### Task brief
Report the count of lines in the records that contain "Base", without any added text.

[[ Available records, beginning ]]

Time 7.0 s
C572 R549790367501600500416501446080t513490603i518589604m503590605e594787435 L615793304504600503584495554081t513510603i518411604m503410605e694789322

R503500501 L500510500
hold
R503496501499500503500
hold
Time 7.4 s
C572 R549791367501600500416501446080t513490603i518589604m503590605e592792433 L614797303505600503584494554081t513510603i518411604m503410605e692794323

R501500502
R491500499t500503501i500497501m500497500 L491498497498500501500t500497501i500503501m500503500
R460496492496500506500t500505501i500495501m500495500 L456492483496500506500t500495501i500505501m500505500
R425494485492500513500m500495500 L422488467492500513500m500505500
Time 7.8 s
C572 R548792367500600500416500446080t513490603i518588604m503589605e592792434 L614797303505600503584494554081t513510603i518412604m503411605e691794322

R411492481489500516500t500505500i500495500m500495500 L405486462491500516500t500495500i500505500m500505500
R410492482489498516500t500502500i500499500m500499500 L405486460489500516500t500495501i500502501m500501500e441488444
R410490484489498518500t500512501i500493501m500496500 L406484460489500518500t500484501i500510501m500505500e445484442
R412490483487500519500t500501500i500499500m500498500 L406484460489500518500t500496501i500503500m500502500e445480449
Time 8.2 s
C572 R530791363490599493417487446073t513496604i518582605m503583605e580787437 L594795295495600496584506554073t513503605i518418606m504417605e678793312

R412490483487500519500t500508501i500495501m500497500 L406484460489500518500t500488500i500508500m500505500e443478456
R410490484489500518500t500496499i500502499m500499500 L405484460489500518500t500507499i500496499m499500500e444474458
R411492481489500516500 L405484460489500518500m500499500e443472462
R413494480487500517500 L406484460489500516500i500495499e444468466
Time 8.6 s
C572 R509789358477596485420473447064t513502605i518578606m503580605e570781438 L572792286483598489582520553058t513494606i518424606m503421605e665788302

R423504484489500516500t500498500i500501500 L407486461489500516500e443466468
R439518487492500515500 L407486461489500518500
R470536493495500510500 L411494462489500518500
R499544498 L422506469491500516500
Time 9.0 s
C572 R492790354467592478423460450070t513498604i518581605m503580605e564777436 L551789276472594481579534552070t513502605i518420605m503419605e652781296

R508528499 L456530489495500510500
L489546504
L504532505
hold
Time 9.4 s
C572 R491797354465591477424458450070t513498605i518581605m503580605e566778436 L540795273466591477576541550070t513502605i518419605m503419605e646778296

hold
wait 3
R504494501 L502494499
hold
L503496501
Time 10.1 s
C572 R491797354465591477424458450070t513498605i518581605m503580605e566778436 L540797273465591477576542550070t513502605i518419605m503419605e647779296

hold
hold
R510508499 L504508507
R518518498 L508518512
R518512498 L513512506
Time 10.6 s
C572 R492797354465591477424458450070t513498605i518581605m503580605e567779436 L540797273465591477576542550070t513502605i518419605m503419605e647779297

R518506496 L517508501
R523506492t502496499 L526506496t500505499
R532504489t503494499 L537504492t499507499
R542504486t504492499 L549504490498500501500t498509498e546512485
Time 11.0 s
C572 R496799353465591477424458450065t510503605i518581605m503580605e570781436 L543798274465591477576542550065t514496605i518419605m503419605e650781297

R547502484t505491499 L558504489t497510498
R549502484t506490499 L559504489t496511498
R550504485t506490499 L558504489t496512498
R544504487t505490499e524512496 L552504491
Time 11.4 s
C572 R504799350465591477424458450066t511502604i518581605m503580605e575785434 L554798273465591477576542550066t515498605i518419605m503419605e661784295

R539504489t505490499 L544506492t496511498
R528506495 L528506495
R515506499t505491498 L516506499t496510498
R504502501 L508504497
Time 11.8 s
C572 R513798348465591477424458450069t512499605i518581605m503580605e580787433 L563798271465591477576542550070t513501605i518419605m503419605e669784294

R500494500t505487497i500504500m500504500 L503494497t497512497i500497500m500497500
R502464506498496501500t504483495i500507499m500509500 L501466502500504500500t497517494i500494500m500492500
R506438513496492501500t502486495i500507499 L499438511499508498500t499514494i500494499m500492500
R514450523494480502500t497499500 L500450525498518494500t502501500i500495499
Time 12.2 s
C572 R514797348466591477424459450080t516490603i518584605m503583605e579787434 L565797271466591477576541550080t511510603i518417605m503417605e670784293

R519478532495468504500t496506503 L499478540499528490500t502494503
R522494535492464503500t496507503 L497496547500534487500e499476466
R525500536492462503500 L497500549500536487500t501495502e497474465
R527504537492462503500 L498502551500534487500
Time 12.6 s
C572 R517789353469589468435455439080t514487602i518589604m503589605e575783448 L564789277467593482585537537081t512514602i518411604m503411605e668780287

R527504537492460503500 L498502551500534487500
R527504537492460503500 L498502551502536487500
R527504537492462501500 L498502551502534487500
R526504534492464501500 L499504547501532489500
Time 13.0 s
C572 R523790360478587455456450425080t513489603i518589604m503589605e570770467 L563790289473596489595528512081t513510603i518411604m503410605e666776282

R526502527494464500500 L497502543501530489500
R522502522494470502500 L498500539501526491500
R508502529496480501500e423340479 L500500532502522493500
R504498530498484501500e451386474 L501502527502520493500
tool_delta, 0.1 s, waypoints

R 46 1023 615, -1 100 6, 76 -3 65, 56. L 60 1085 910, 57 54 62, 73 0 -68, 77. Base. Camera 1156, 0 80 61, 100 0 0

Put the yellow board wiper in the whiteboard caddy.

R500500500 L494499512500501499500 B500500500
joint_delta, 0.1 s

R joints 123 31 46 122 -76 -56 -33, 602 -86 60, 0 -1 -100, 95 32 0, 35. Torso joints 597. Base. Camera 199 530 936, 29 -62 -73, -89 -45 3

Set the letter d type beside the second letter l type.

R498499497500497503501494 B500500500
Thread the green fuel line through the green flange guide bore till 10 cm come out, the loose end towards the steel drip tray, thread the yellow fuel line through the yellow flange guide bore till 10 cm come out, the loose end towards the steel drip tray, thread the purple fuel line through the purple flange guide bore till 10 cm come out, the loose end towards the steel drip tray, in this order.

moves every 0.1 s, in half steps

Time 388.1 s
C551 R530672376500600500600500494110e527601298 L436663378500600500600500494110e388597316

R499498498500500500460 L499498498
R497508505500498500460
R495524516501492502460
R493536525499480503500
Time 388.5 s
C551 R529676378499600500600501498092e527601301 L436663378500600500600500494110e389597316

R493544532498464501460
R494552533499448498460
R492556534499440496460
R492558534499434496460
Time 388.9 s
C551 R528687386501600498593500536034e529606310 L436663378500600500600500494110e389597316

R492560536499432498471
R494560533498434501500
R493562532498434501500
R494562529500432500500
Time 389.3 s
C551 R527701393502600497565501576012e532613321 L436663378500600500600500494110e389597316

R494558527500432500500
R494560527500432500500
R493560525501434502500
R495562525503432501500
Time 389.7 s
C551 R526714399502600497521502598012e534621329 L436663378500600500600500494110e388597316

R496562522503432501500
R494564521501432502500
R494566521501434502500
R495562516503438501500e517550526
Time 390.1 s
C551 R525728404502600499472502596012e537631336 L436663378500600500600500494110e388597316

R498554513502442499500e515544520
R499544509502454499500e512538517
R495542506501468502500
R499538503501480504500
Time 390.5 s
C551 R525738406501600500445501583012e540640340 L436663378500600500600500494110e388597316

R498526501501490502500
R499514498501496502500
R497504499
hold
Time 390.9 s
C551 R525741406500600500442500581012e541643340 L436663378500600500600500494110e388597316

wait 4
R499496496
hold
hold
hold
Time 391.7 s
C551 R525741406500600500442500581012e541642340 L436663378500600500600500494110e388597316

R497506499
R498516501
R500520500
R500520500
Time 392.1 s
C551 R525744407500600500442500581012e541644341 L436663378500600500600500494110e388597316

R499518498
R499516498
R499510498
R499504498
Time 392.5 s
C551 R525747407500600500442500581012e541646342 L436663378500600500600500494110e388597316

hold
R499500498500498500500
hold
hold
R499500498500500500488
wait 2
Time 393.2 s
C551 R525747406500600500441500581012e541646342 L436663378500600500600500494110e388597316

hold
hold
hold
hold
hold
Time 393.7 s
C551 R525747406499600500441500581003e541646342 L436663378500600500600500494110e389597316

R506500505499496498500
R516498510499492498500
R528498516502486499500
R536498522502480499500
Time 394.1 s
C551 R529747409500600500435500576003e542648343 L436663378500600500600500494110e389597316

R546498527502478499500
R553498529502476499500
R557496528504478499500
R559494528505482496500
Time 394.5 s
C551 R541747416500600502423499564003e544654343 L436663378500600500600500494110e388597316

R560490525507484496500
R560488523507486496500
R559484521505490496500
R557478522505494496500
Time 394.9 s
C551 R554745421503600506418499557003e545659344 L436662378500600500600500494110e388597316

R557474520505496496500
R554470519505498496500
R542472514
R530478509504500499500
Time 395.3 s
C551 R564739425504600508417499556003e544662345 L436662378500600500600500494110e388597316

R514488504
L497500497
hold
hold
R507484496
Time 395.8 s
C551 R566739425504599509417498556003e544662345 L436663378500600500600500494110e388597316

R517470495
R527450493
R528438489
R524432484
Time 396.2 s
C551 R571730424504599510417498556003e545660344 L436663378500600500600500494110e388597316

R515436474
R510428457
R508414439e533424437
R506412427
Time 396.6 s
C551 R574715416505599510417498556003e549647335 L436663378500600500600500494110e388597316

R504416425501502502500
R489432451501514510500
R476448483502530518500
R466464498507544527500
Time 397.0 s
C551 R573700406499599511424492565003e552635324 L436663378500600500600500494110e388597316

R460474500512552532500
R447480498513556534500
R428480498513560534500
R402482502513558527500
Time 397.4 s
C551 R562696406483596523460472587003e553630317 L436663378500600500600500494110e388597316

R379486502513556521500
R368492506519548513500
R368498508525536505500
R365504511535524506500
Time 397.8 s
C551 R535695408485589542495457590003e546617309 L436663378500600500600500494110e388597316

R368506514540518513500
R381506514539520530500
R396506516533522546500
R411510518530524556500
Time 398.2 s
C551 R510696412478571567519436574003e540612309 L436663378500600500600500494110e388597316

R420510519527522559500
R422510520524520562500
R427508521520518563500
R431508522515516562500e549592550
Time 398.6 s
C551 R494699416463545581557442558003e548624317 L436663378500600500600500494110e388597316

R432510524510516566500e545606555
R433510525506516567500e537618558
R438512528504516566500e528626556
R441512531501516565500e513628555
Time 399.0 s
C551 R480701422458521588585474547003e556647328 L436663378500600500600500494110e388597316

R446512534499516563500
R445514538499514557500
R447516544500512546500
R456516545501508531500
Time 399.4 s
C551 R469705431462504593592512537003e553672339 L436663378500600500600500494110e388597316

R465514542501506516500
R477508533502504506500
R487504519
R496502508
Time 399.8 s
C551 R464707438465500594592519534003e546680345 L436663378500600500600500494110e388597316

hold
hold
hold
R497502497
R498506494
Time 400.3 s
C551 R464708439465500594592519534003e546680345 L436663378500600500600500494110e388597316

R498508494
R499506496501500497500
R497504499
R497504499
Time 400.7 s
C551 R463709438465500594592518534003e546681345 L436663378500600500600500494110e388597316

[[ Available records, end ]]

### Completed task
2